Mas Magnusson também não encara o Döstädning da maneira mórbida que o termo evoca. Para ela, a prática reflete o simples fato de que nós podemos viver vidas cada vez mais longas, o que acaba refletindo no acúmulo desordenado de coisas "inúteis".
Desfazer-se daquilo que não está ocupando espaço é uma tarefa onerosa a se fazer com seu próprio bem-estar espacial e emocional, muito além de poupar os entes-queridos sobre as decisões necessárias a se tomar quando não estiver mais vivo.
"Às vezes você percebe que mal consegue fechar as gavetas ou mal fecha a porta do armário", escreveu Magnussen. "Quando isso acontece, é definitivamente hora de fazer algo, mesmo que você esteja apenas na casa dos 30. Você poderia chamar esse tipo de limpeza de Döstädning também, mesmo que esteja a muitos, muitos anos de morrer".
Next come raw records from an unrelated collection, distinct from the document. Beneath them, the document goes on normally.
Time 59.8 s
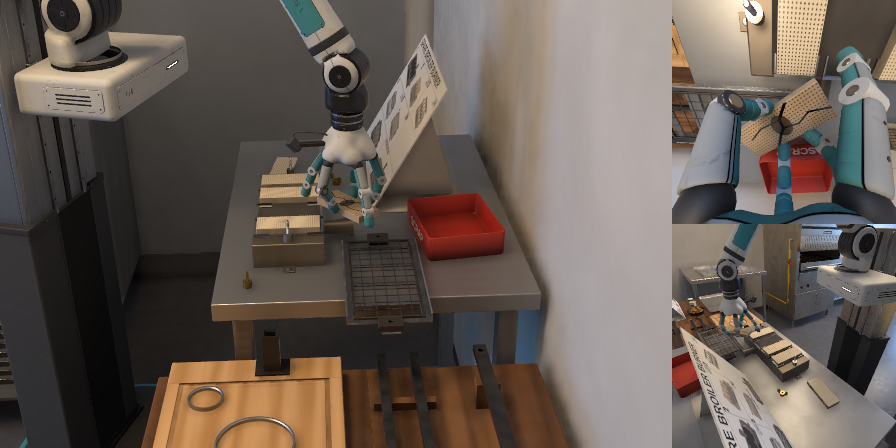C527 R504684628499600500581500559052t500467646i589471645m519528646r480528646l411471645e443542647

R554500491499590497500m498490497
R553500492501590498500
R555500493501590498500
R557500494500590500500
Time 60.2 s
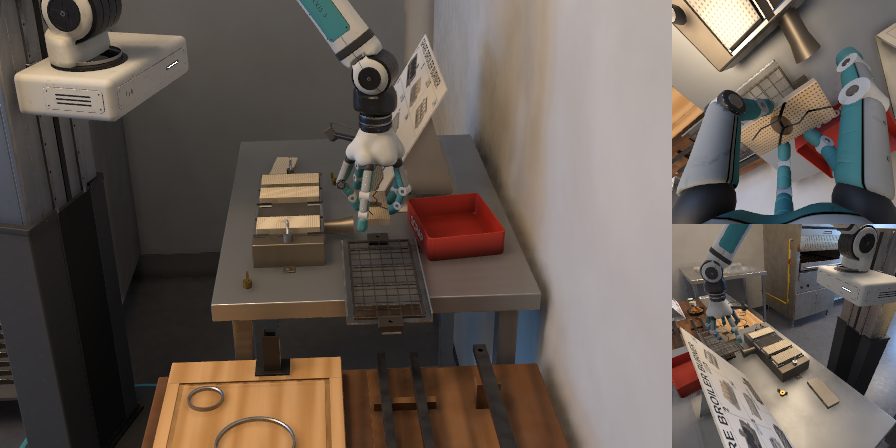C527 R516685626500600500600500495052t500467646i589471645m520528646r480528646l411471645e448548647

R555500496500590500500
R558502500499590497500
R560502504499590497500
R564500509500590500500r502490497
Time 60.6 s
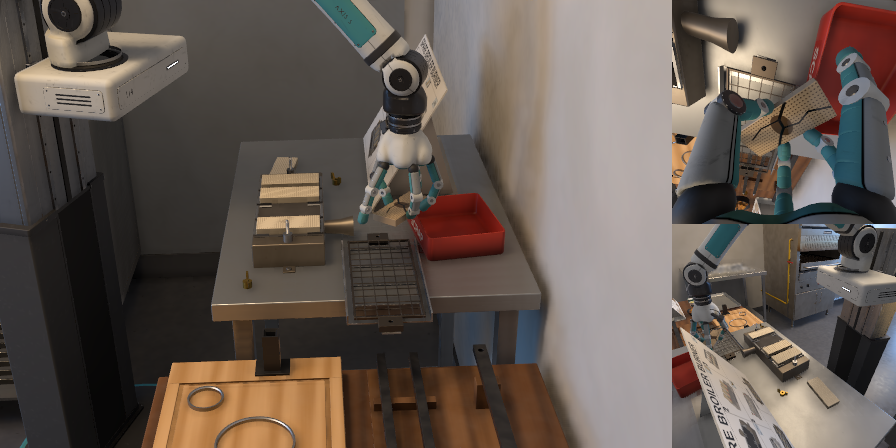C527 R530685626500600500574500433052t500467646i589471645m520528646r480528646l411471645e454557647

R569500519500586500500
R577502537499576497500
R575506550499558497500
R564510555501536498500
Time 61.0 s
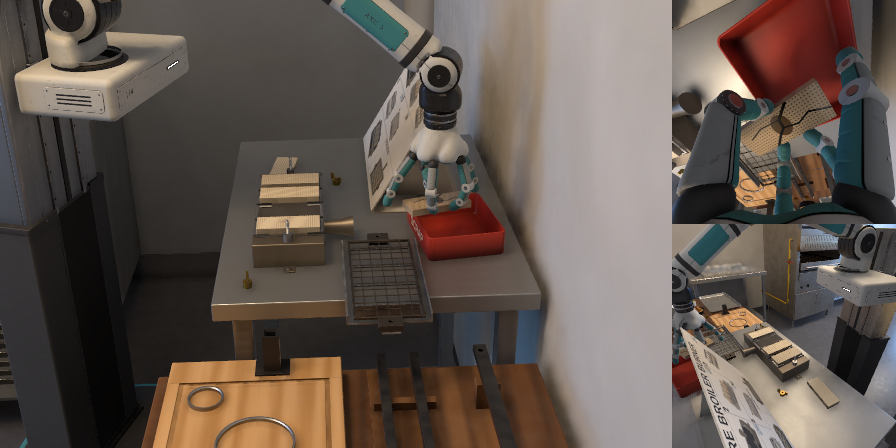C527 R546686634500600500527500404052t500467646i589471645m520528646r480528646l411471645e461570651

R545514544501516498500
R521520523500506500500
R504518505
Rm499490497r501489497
“É libertador para todos”, disse Erica Thompson, proprietária da Organized by Design, uma empresa de organização profissional localizada em Los Angeles, e que decidiu embarcar na prática do Döstädning, em entrevista à The Spruce. “Isso ajuda as pessoas a deixar de lado apegos e distrações e dar boas-vindas a algo novo. É também uma maneira de demonstrar amor e altruísmo a seus amigos e familiares, aliviando-os do que pode ser um fardo”.
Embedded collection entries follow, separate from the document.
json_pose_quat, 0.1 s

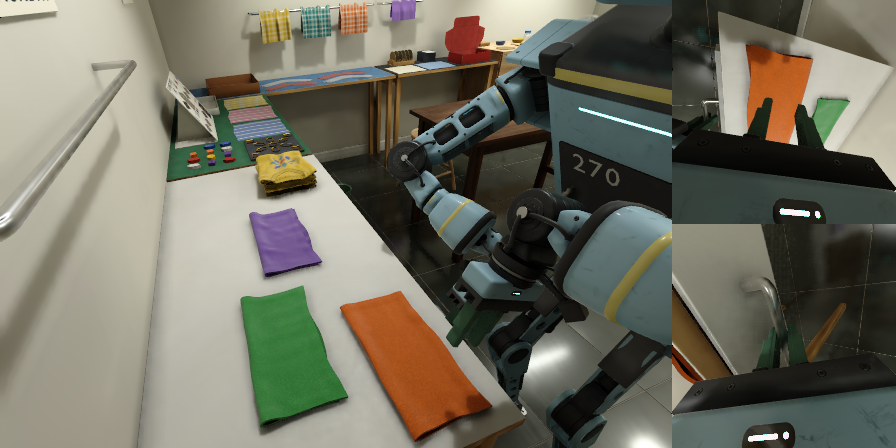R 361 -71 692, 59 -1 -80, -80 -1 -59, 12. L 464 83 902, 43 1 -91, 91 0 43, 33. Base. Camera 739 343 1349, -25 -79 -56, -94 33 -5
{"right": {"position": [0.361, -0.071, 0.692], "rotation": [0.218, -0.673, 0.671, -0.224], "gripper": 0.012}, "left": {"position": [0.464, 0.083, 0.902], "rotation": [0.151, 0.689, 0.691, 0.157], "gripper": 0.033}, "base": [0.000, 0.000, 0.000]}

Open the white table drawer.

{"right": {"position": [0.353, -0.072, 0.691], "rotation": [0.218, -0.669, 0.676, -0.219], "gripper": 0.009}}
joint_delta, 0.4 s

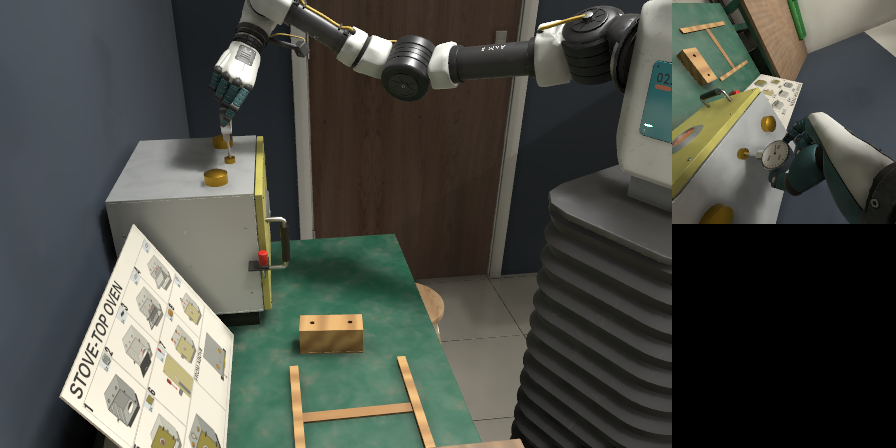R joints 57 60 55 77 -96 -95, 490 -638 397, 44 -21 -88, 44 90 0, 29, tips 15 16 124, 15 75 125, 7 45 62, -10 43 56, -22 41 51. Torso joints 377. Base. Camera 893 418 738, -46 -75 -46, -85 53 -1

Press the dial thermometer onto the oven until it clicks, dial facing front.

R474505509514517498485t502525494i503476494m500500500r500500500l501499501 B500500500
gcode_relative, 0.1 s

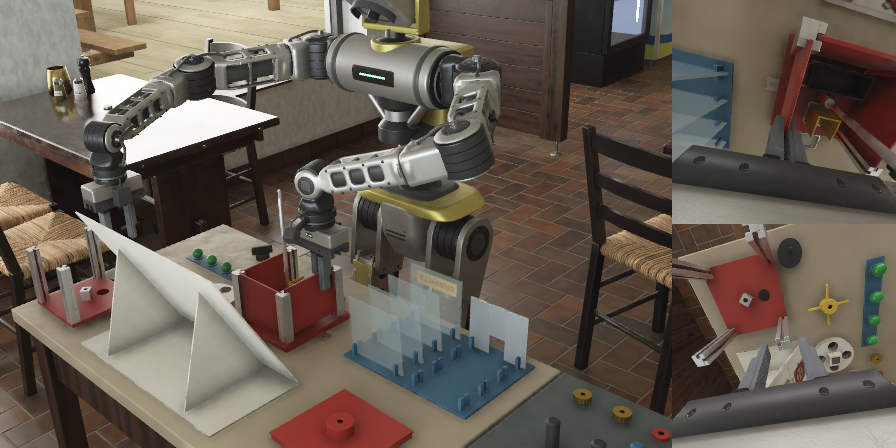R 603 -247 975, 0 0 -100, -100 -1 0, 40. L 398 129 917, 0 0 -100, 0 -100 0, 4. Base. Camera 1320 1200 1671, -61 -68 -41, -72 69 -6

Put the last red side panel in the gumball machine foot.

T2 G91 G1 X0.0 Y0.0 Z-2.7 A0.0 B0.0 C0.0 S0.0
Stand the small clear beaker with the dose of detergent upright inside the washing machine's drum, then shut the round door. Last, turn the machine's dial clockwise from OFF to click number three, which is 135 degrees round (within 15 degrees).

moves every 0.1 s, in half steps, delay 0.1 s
As principais dicas de Magnusson são voltadas aos bens materiais, embora ela sugira manter um arquivo ou livro contendo senhas para a família acessar tudo o que for necessário da forma mais prática o possível. O documentário We Need to Talk about Death, que foi ao ar pela BBC Radio 4, conversou com parentes enlutados que se queixaram da dificuldade em acessar dados do seu familiar que faleceu.
Radhika Sanghani, jornalista da seção feminina do Daily Telegraph, viu a morte passar ao seu lado – literalmente – quando sofreu um acidente de ônibus, aos 22 anos, enquanto estava de férias na Tailândia. O veículo caiu de uma ribanceira e causou a morte de várias pessoas, deixando os amigos de Sanghani gravemente feridos.
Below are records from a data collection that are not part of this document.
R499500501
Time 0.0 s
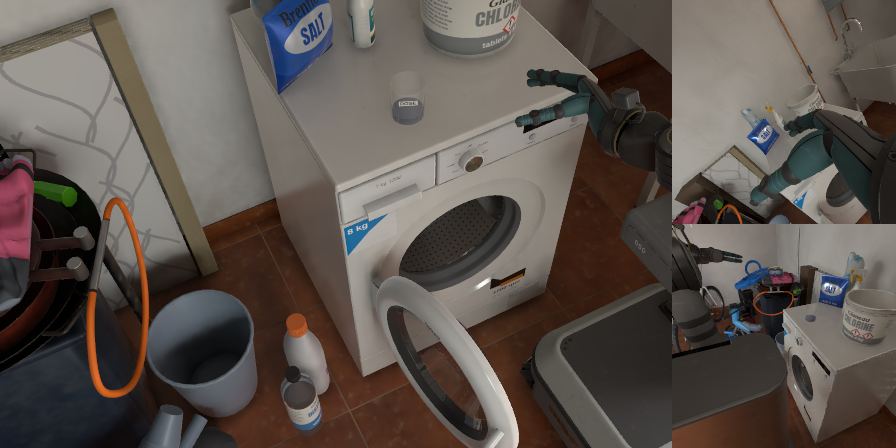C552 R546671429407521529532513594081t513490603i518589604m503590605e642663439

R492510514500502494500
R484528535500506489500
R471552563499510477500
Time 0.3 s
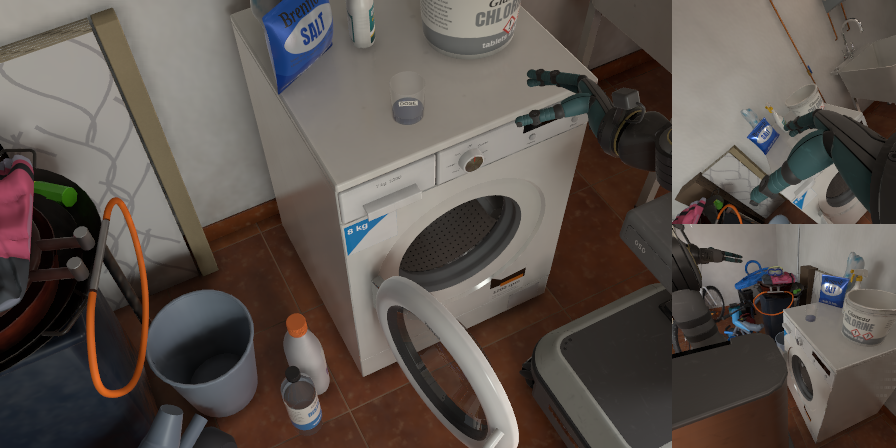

Anos antes, a jovem compartilhou seu funeral em um arquivo Google Docs com a sua família. Lá estava tudo o que eles precisariam quando ela morresse: um testamento, todas as senhas online e de banco, seu desejo de cremação e até uma lista de reprodução do Spotify. O que começou como apenas uma brincadeira, quase terminou como um recurso assustadoramente necessário.
“A coisa toda me traumatizou. Eu nunca tinha chegado tão perto da morte antes. Mas, ao longo dos anos, isso me ajudou a aceitar que não podemos prever quando vamos embora”, escreveu ela à BBC. “Agora penso na vida da mesma forma que penso de um ótimo livro: ela vai acabar, então se certifique de estar pronto”.